Cryptaranea invisibilis
- Conservation status: Not Threatened (NZ TCS)

Scientific classification
- Domain: Eukaryota
- Kingdom: Animalia
- Phylum: Arthropoda
- Subphylum: Chelicerata
- Class: Arachnida
- Order: Araneae
- Infraorder: Araneomorphae
- Family: Araneidae
- Genus: Cryptaranea
- Species: C. invisibilis
- Binomial name: Cryptaranea invisibilis (Urquhart, 1892)
- Synonyms: Epeira invisibilis;

= Cryptaranea invisibilis =

- Authority: (Urquhart, 1892)
- Conservation status: NT
- Synonyms: Epeira invisibilis

Species of Arachnida

Cryptaranea invisibilis is a species of orb-weaver spider that is endemic to New Zealand.

==Taxonomy==
This species was described as Epeira invisibilis in 1892 by Arthur Urquhart from specimens collected in Dunedin by Peter Goyen.
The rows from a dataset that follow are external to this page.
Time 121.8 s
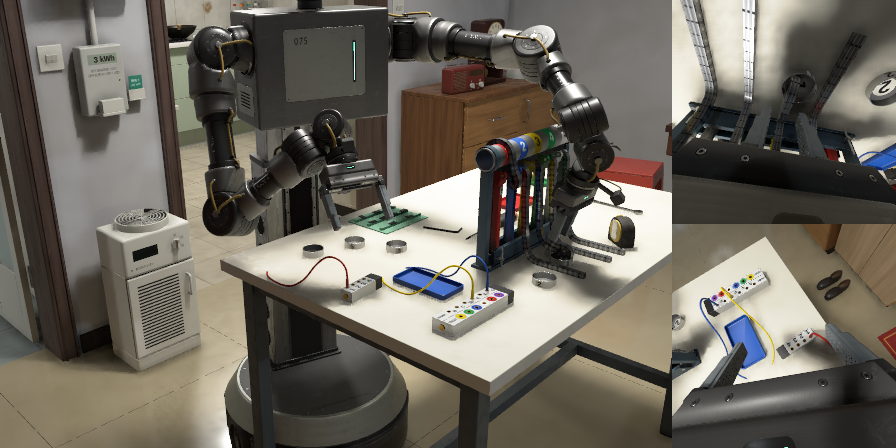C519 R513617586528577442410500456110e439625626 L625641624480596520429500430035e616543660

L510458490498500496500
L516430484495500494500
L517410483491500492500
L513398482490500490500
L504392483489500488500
It was most recently revised in 1988, in which it was transferred to the Cryptaranea genus.

==Description==
The female is recorded at 6.9mm in length whereas the male is 5.9mm. This species is brown, tinged with grey.

==Distribution==
This species is widespread in New Zealand. It lives on cliffs in the spray zone of coasts.

==Conservation status==
Under the New Zealand Threat Classification System, this species is listed as "Not Threatened".